Nashville family band The New Respects went quieter than most at the start of the pandemic. Its members had hurtled out of their teens and into their first several years of dropping music and landing song placements and tour slots on the strength of hooky, muscled-up rock riffs, then began to embrace their inclinations toward effervescently danceable pop-R&B. After all of that, it was necessary to stop and reconsider almost everything. They had amicable partings with the group's label and a sibling bandmate, and started producing themselves, taking greater control over their sound.

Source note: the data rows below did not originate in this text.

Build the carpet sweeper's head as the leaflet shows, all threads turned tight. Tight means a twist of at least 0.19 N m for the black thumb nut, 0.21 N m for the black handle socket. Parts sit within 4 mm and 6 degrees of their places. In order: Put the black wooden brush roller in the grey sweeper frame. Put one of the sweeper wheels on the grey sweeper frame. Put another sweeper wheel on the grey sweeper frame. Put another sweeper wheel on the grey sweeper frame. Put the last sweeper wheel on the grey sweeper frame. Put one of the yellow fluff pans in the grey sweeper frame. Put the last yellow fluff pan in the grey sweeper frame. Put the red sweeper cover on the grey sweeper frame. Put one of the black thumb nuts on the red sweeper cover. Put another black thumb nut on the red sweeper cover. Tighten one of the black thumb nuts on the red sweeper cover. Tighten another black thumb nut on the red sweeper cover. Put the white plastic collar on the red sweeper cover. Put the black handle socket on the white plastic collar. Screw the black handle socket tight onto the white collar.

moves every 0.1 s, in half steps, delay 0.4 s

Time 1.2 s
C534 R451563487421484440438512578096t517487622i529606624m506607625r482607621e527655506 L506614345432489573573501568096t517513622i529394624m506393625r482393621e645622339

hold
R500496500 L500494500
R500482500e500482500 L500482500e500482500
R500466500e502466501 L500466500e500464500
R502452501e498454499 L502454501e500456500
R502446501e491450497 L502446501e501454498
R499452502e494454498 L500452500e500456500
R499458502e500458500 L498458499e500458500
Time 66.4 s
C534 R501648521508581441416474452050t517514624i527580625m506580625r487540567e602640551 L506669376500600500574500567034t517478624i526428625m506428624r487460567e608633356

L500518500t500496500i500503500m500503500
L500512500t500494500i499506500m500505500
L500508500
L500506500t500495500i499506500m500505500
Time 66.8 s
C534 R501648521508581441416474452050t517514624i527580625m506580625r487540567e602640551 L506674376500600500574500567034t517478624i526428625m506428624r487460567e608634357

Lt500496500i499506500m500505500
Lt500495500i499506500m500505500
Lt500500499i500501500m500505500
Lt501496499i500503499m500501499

Drummer Darius Fitzgerald, lead guitarist Zandy Mowry and lead singer Jasmine Mullen have a newly clarified musical identity; the new New Respects are earnestly playful architects of groove-powered pop uplift. "Don't Worry" is the first artifact of this era. Mullen offers sly reassurances over a brisk, lean beat, her sinuous lines made wispy and brittle by effects. Then her bandmates slide in next to her with precision harmonies and a synth bassline that's all staccato syncopation, recalling gleaming studio craft from the dawn of the 2000s and earlier. The uncertainty introduced by the minor key melody and chord progression gives dimension to the invitation to brush away worries; the concerns are felt even as they're banished. "We're always thinking about what way we want people's bodies to move when we're making a song," Mullen observed. "And we also just wanted to tell everybody, 'Yeah, sometimes life is crazy. And when you feel the tension rising in your body, sometimes all you can do is let it go and dance a little bit.' "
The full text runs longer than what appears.